Originally Posted By: Bee
Excellent collection on the subject of water conservation.

I am intrigued by the drowning deaths in LA -- is it because the area used to have flash floods/monsoon conditions much like Az?


Yes.

The numbers are quite impressive for what can be done.

Total water use for the City of LA is about 200 billion gal/year.

The stormwater can amount to 10 Bill Gallons/rainstorm, with about 10/year.

Quote:
"This isn't wastewater until we waste it," said Noah Garrison, an attorney with the Natural Resources Defense Council who co-wrote a 2009 paper on capturing and reusing storm water.

The report concluded that the region could increase local supplies by an amount equal to more than half of Los Angeles' annual water demand by incorporating relatively simple water-harvesting techniques in new construction and redevelopments


There is half of the replacement

I mentioned leaky pipes.

There are innovations in the pipes:

http://www.dailynews.com/general-news/20130221/earthquake-resistant-pipes-may-bring-leak-free-la

If we are like Singapore, we may loose as much as 40% of the imported water to leaks. That means that only 60% is reaching our homes. If we cut the loss from 40% to about 10%, as they did in Singapore, that means that we would get 30% more. Since the current total is 60% (not 100%, because 40% is lost), That would effectively make available 1/2 of the current total.
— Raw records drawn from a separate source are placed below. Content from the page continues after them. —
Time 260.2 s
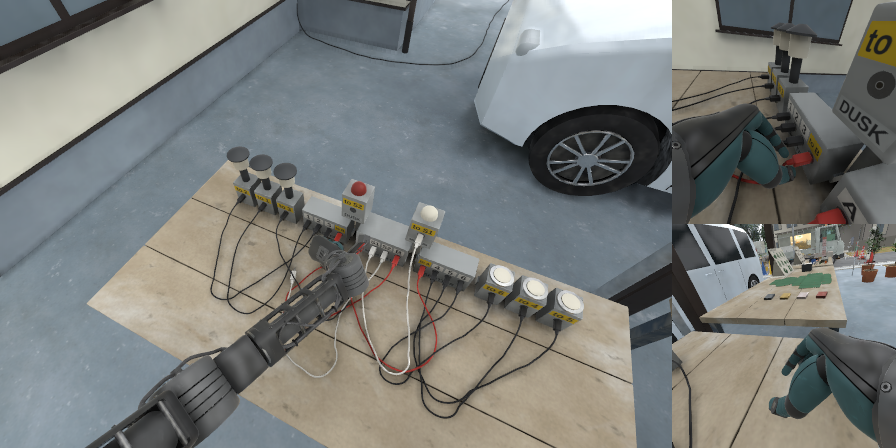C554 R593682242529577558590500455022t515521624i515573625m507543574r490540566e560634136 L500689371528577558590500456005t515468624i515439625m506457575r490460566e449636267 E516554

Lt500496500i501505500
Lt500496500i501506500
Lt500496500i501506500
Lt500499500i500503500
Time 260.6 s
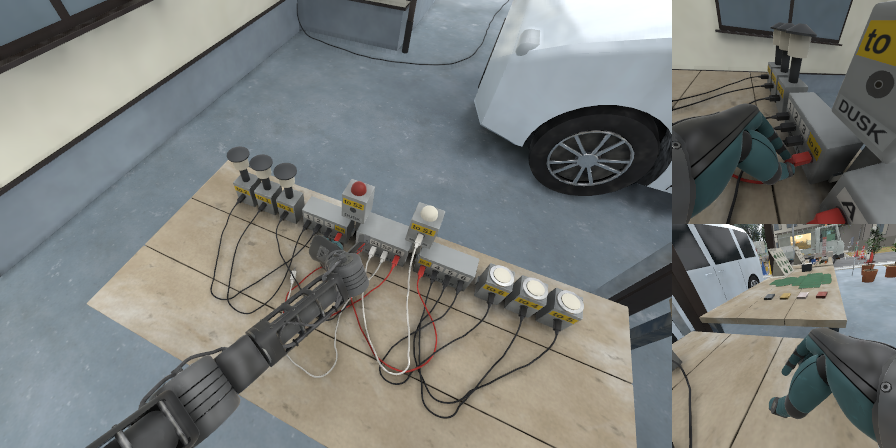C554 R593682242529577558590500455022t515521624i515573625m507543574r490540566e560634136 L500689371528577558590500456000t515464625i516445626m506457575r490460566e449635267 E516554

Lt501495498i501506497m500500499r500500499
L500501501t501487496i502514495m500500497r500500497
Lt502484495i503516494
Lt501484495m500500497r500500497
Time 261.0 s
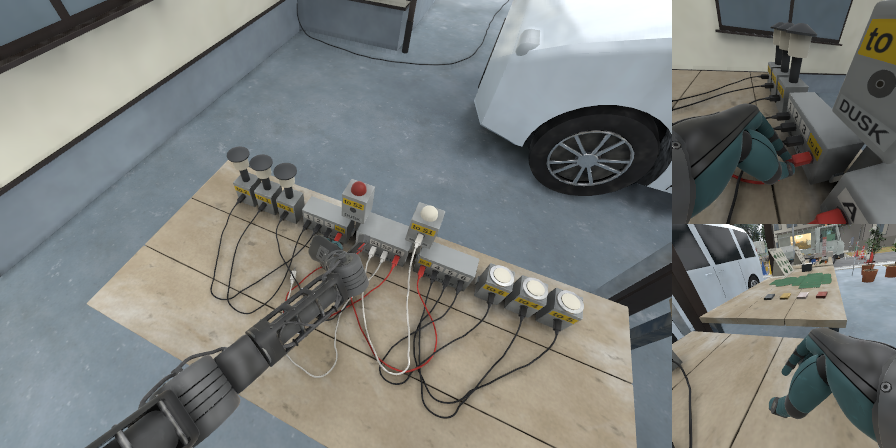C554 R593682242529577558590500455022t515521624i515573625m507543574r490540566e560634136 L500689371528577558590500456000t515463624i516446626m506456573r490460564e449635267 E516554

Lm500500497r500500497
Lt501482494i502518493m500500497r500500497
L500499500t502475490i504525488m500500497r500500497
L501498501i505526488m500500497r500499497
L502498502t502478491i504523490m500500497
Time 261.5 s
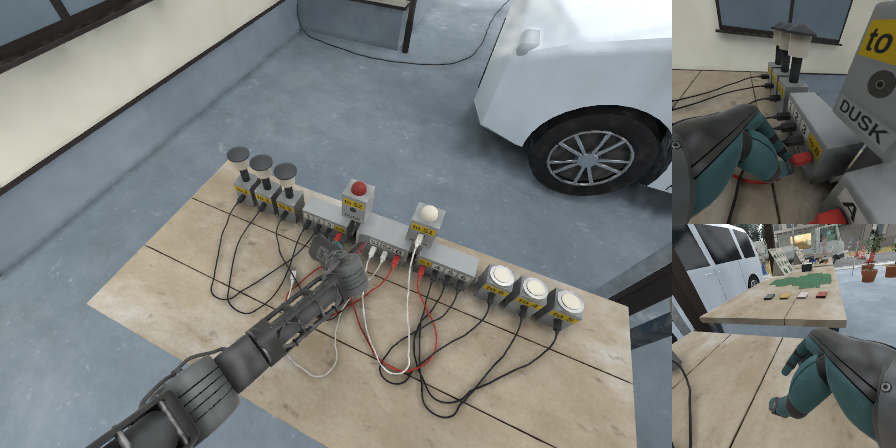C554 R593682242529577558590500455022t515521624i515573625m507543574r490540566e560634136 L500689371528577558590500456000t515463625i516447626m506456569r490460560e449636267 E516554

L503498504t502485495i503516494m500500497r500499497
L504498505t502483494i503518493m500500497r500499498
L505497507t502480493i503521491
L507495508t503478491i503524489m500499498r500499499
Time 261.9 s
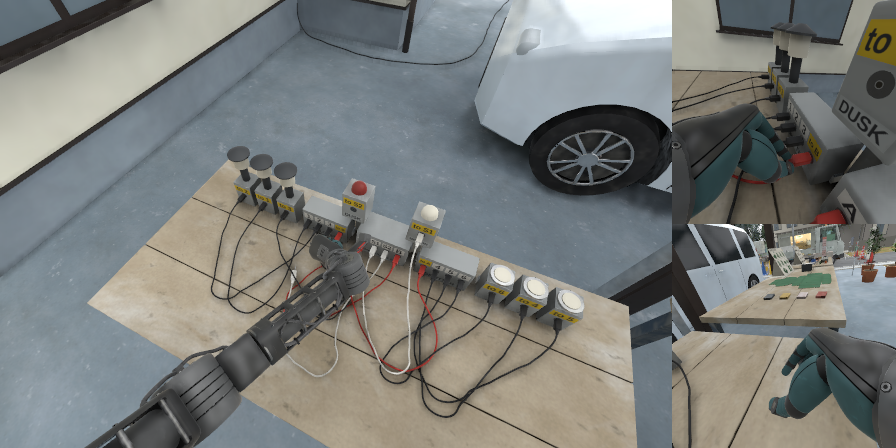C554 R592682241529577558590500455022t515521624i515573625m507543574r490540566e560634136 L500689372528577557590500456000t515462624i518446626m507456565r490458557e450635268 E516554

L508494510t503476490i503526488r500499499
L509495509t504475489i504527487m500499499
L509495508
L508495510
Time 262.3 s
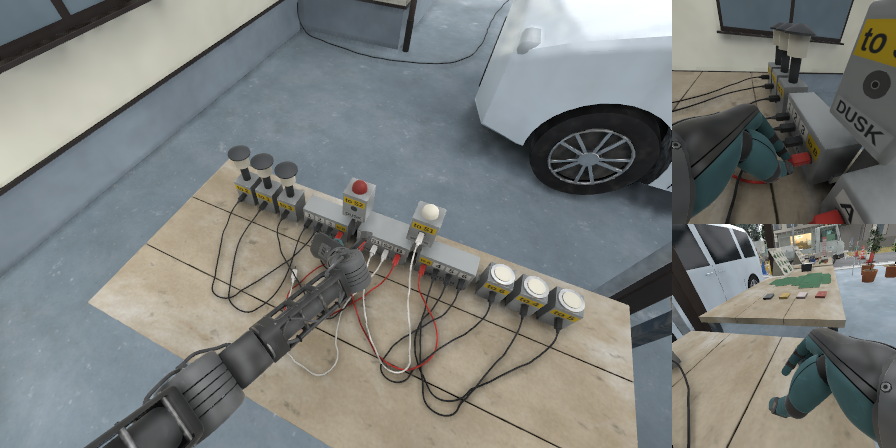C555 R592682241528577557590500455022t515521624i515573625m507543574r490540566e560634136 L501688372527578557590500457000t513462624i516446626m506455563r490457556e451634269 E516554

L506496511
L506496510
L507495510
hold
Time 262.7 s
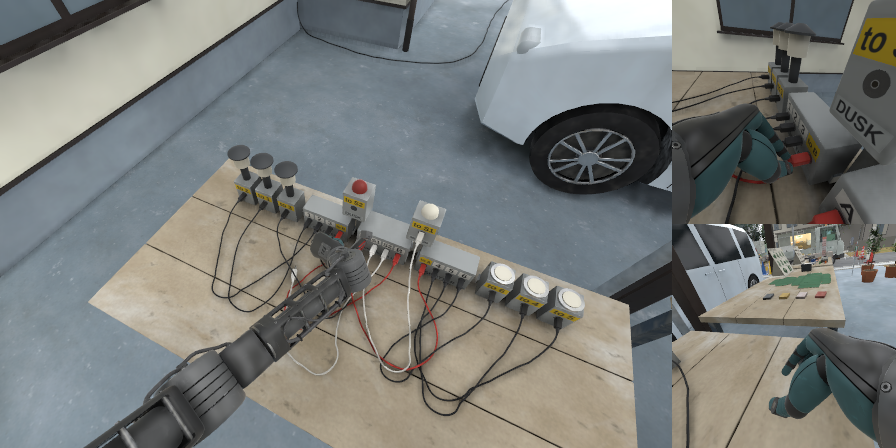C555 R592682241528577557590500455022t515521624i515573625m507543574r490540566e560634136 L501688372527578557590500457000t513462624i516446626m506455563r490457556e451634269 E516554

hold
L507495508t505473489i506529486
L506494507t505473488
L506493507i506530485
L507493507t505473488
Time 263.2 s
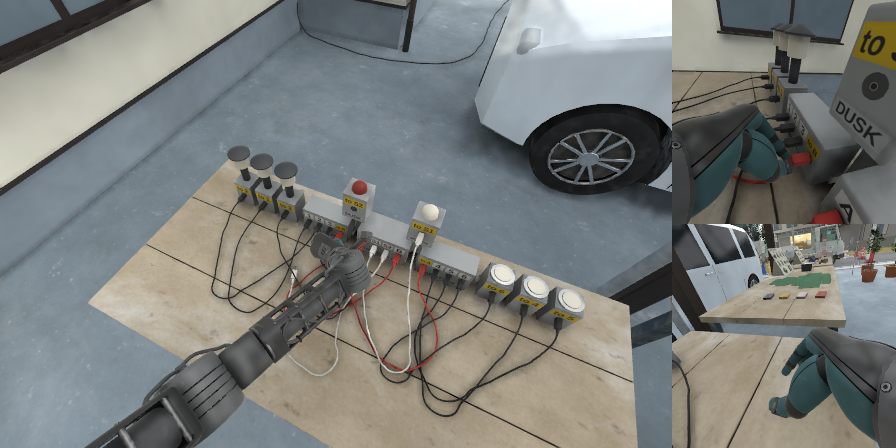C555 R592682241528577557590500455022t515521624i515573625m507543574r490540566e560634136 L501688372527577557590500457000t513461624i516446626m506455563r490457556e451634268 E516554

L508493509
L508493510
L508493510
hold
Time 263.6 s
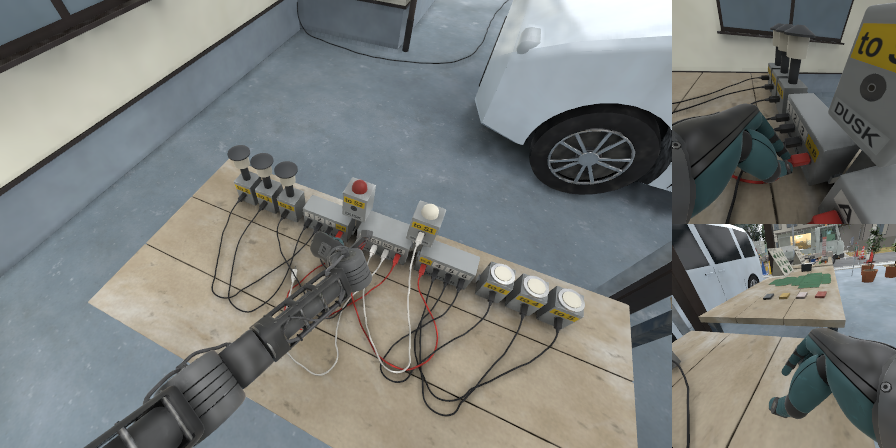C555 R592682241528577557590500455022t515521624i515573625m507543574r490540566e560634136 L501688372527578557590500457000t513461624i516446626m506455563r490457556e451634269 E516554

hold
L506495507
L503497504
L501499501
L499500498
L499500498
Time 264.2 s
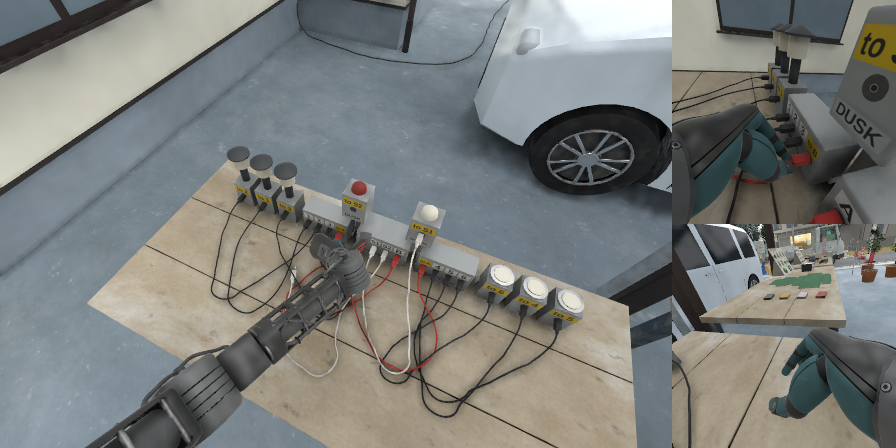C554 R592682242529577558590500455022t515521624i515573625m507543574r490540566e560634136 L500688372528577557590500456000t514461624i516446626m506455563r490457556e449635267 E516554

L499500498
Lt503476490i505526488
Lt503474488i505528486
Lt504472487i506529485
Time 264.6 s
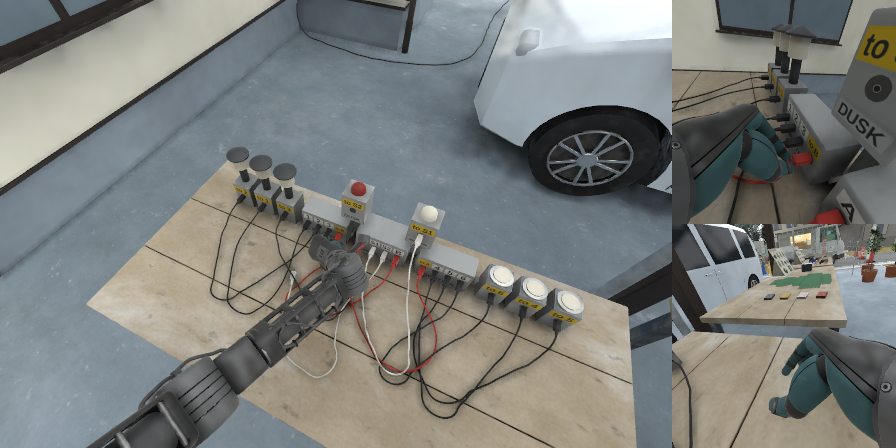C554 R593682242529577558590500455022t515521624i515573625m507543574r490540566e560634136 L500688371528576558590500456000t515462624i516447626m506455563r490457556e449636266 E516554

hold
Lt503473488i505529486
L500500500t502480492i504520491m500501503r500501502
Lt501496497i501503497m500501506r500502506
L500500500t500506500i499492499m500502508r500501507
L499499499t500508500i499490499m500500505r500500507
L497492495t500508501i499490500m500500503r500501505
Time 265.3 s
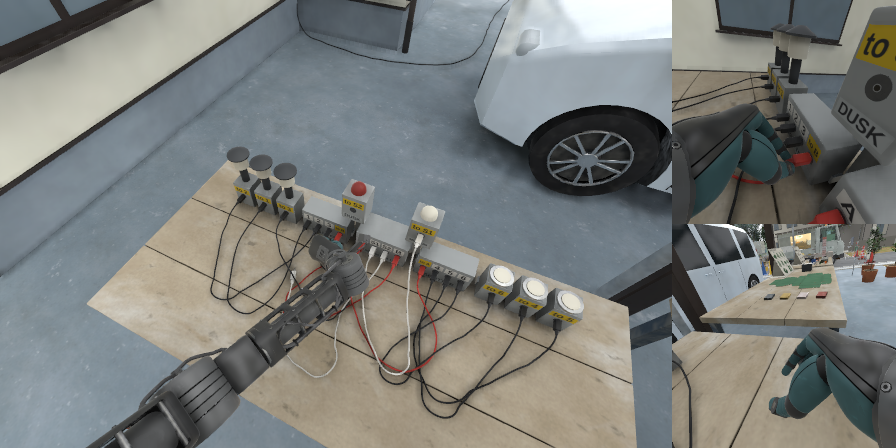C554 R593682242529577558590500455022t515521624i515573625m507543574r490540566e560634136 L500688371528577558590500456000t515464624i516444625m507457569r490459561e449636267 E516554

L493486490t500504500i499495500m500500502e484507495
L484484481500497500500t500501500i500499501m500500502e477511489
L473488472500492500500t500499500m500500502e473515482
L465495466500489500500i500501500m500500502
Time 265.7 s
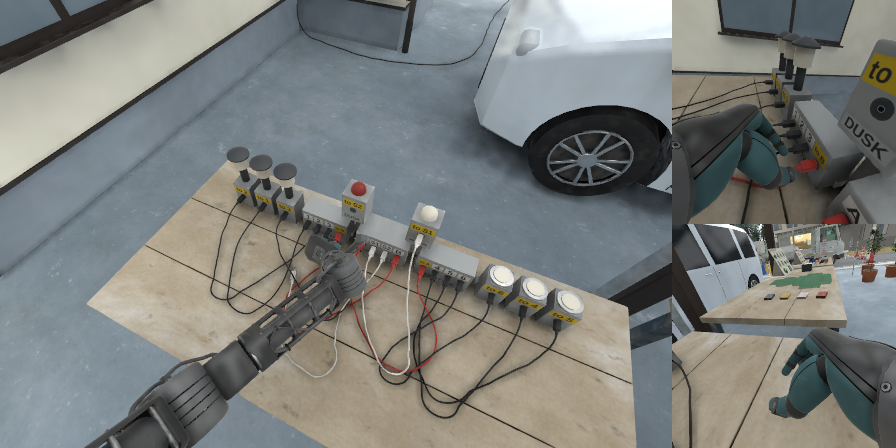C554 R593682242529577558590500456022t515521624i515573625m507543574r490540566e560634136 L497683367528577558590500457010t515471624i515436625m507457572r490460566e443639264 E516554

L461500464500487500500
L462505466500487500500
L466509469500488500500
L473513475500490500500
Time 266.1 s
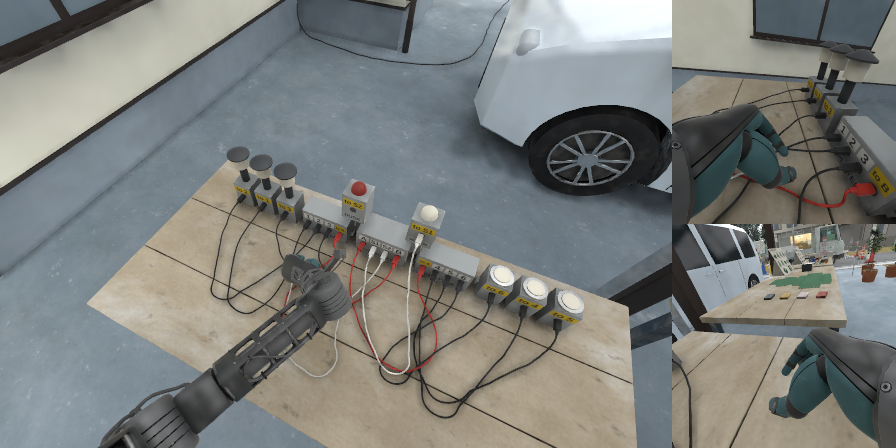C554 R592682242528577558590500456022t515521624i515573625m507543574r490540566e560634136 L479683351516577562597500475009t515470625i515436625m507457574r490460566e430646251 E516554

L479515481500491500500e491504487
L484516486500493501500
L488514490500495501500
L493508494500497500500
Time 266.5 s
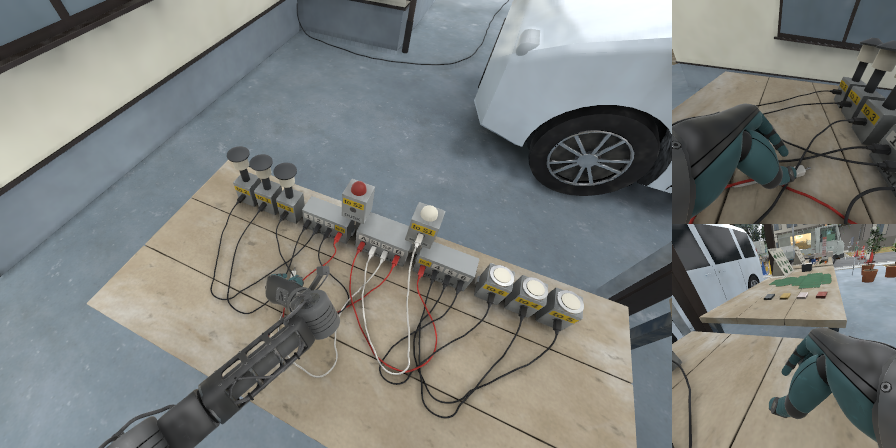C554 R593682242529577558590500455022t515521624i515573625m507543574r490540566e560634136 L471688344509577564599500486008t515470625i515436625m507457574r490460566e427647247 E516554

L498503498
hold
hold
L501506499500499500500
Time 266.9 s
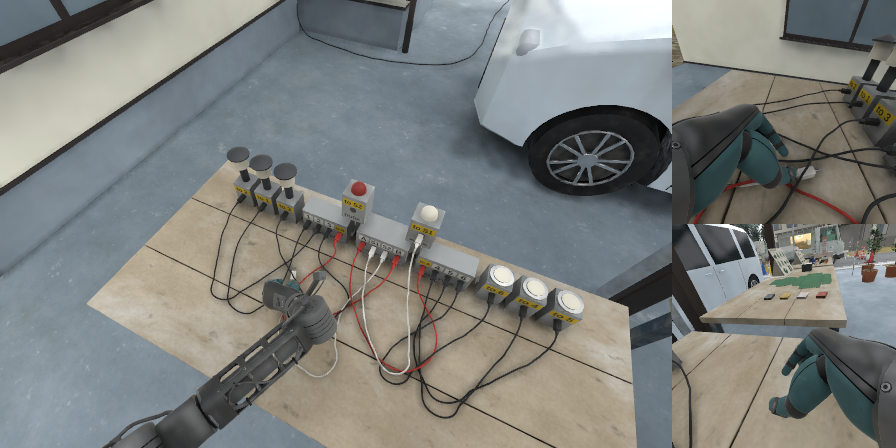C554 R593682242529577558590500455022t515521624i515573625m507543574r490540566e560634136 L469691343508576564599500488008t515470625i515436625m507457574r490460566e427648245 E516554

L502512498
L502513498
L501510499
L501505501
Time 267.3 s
That's the other half. That replaces all of it.

Of course, nothing is 100% efficient.

But that doesn't even include any progress in conservation nor recycling, both of which can produce significant percentage savings.

But lets say we can't get any better than 75% off of distant sources.....I would not consider that a failure, but a huge success. The technology exists right now.

Last edited by Ken; 10/22/13 12:27 AM.